10am is in some ways the most interesting: at lower temperatures (in the left half of the graph) the yellow dots are relatively high compared to the grey dots, indicating high energy use relative to other hours of the day at the same temperature. Meanwhile, for high temperatures on the right half of the graph, the yellow dots hug the bottom of the grey area. At hot temperatures, relatively little energy is used at 10am compared to the rest of the day. This type of insight is made possible not just by grouping, but also by using the full “noisy” dataset as a consistent background providing context for all the faceted charts.

Summary: Embrace the complexity of your data

In the course of creating the Analyzing Time Series Data collection, Ian Johnson, Mike Freeman, and I employed a range of strategies to embrace the complexity of the data instead of relying on standard methods that aggregate it away.
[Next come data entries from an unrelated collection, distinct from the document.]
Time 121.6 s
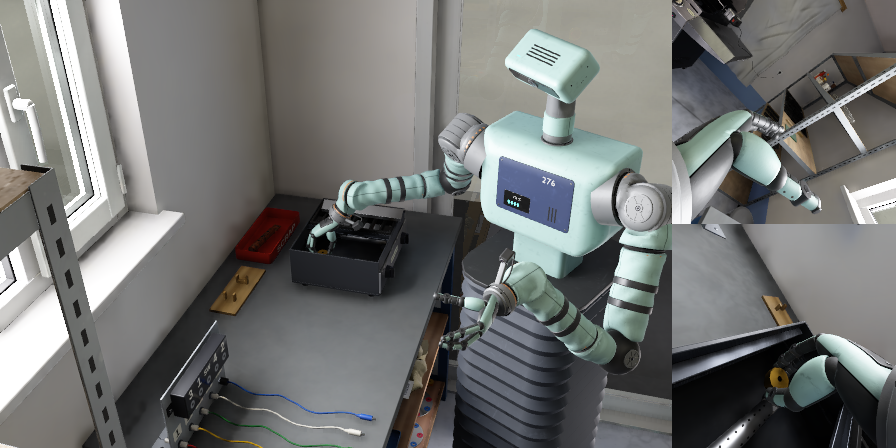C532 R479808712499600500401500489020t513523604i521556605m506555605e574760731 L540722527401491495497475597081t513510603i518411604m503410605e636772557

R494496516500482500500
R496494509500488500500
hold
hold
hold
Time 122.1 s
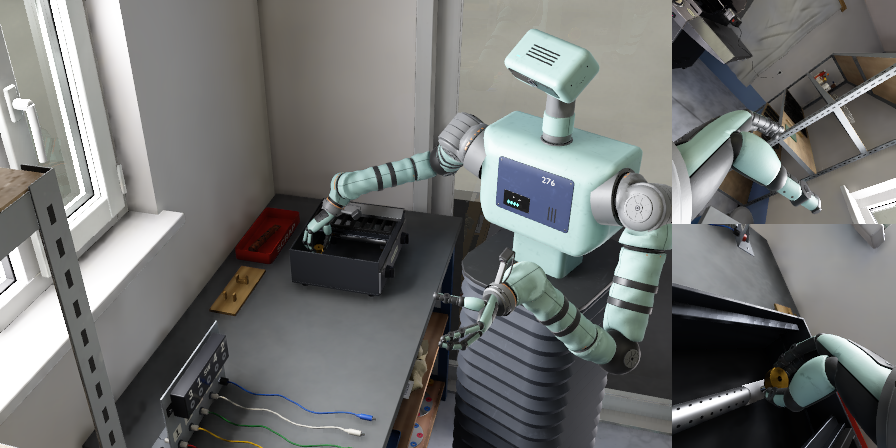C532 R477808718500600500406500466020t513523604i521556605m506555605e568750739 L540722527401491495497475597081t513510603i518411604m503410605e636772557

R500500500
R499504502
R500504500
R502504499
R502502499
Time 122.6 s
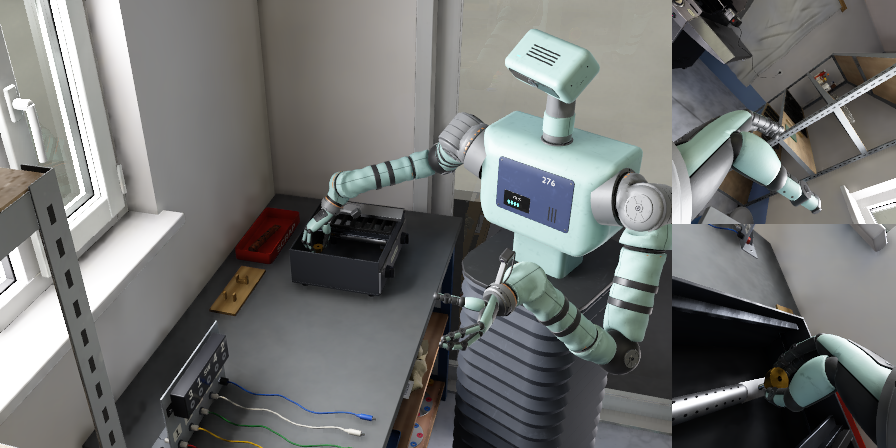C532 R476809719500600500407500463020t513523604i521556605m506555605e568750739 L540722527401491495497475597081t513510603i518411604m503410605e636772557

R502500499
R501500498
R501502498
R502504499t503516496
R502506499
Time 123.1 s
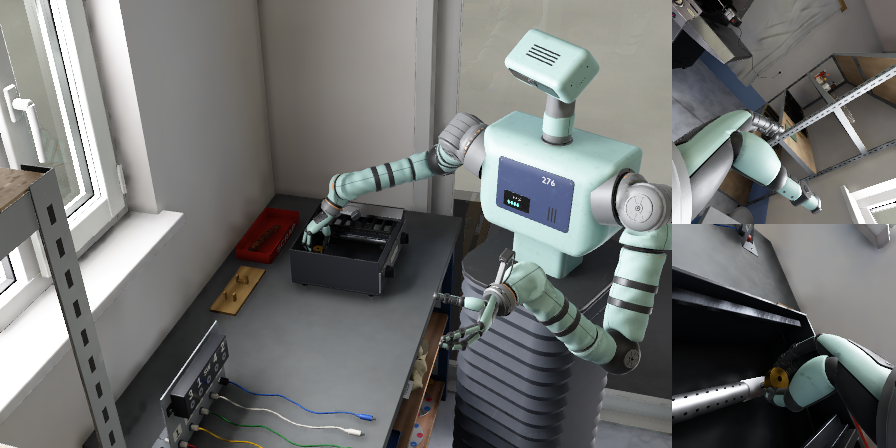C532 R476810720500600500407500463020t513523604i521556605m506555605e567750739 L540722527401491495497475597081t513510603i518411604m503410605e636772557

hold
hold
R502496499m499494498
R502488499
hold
Those frustratingly jagged lines are the signal, not the noise.

We embraced complexity by:

Rearranging data to compare “like to like.”
Augmenting our data based on the concepts that we know matter and on what we discovered in the data.
Using the larger dataset to provide background context for the data of interest (the foreground).

These approaches are especially powerful for time series data because the underlying daily, weekly, and seasonal patterns can feel so distracting. In particular, consider how these strategies might power real-time data analysis by putting incoming data in a richer historical context for quick visual pattern-matching to identify normal vs. worrisome patterns. At the same time, these foundational techniques also apply to any data that can feel overwhelming and noisy, like machine learning classifications or data resulting from high-throughput scientific experiments.

After seeing each of these techniques in action, perhaps the next time you are about to aggregate your data in order to simplify it, you might instead try to rearrange, augment, or split your data into foreground/background. See the data in its full context to reveal unexpected patterns and prompt new data-driven questions. Embrace complexity by (literally) changing how you look at your data.